Lebih jauh, fungsi countercyclical yang dilakukan perbankan syariah terlihat di saat pandemic COVID-19 melanda (2020–2021). Ketika industri perbankan nasional hanya tumbuh tipis bahkan sempat mengalami kontraksi di sisi kredit, pembiayaan syariah justru tumbuh positif di atas 9 persen YoY.

Bahkan aset perbankan syariah masih meningkat hingga Rp 676 triliun pada 2021, atau naik hampir 14 persen dibandingkan 2020, dengan kualitas pembiayaan terjaga di bawah NPF gross 3 persen (OJK, Statistik Perbankan Syariah 2021).

Hal ini menunjukkan perbankan syariah relatif lebih tahan terhadap guncangan siklus bisnis karena model bisnis berbasis sektor riil, keterbatasan eksposur pada instrumen derivatif, serta hubungan langsung dengan usaha mikro dan kecil.

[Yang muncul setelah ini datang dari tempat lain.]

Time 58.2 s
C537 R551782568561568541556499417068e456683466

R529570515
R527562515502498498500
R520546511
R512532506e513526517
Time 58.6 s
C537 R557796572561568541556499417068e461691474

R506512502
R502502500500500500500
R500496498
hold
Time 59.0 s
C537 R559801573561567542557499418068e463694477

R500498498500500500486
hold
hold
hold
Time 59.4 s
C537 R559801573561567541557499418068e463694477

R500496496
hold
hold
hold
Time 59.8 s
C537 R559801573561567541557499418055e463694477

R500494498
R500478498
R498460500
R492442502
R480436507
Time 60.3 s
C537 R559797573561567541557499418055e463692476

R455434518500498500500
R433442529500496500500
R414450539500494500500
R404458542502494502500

Dengan momentum pertumbuhan aset mendekati Rp 1.000 triliun, capital adequacy ratio (CAR) kuat di atas 25 persen, serta stabilitas risiko yang terjaga, perbankan syariah Indonesia kini berada pada titik krusial untuk benar-benar naik kelas: dari niche player menjadi pilar sistem keuangan nasional yang mendukung agenda Sumitronomics—yaitu pertumbuhan tinggi yang inklusif sekaligus berkeadilan.

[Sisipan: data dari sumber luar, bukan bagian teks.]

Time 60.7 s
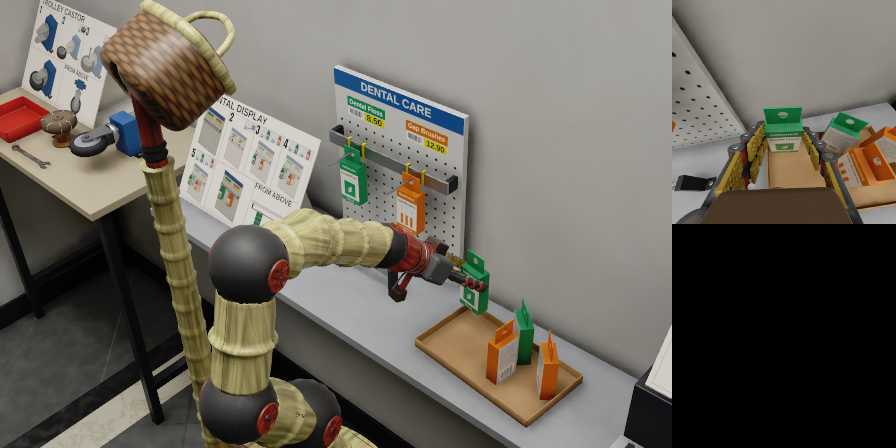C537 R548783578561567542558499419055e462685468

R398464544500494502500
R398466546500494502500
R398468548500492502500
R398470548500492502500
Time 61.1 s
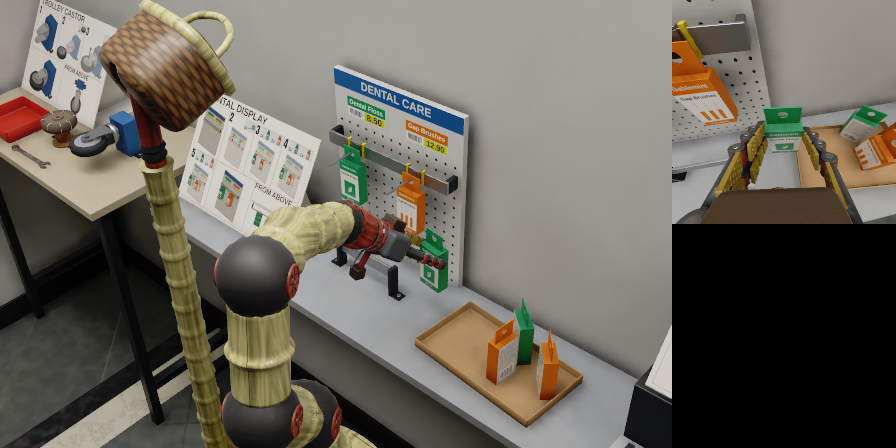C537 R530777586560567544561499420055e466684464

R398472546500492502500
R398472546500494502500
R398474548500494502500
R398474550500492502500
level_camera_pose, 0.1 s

Dalam konteks ini, teori rational expectations mengajarkan, perilaku pelaku ekonomi banyak dipengaruhi persepsi.

Jika pengamat, regulator, dan media memberi narasi positif bahwa bank syariah adalah instrumen pemerataan dan stabilitas, maka masyarakat akan lebih cepat mengadopsi produk syariah.

Karena itu, strategi komunikasi kebijakan menjadi sama pentingnya dengan produk itu sendiri. “Regaining New Energy for New Islamic Ecosystem” harus dijalankan bukan hanya sebagai slogan, melainkan policy narrative yang konsisten.